Harus diakui, Liu Shiqing sangat cermat dan licik. Namun kini, Jintong semakin bingung. Arak itu sangat beracun, tapi ia meminumnya tanpa mengalami keracunan.

Xiao Heng menatap Jintong, ragu-ragu berkata,

"Mungkinkah tubuhmu kebal terhadap semua racun?"

Kebal racun, ia hanya pernah membaca di buku, tak menyangka ada orang sungguhan seperti itu.

"Tidak mungkin." Jintong langsung menolak. Jika tubuhnya benar-benar kebal racun, bagaimana mungkin di kehidupan sebelumnya ia mati karena semangkuk sarang burung beracun?

Xiao Heng mengerutkan alis,

"Jika bukan karena itu, bagaimana menjelaskan kau meminum arak beracun tapi tak keracunan?"

Jintong terdiam, memang sulit dijelaskan. Tapi kebal racun, ia tak percaya.

"Mungkin, aku hanya beruntung."

Jintong benar-benar tak mengerti kenapa ia tak keracunan, akhirnya menganggap ini soal keberuntungan.

Ia sudah mati sekali, lalu hidup kembali, keberuntungan sehebat itu, minum arak beracun tapi tak terkena racun, mungkin saja bukan?

Xiao Heng tersenyum, ia sendiri tak pernah percaya pada keberuntungan.
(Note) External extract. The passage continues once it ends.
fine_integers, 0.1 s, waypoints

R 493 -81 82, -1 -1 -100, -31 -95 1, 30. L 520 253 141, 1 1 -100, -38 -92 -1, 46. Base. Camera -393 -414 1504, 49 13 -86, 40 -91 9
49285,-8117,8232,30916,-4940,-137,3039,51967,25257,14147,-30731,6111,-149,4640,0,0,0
Dalam hatinya, ia sudah yakin Jintong memang kebal terhadap segala racun.

Ia sangat kagum, betapa dianugerahi nasib luar biasa hingga memiliki tubuh yang jarang ditemui dalam sejarah.

Jintong tenggelam dalam pikirannya sendiri, sama sekali tak sadar masih duduk di pangkuan Xiao Heng. Xiao Heng tersenyum tipis, memeluk pinggangnya semakin erat.

Saat itu, pengawal bayangan Qi Yu mengetuk jendela, lalu masuk dan berkata,

"Tuan, anak muda itu tidak tahan, ingin bertemu Anda."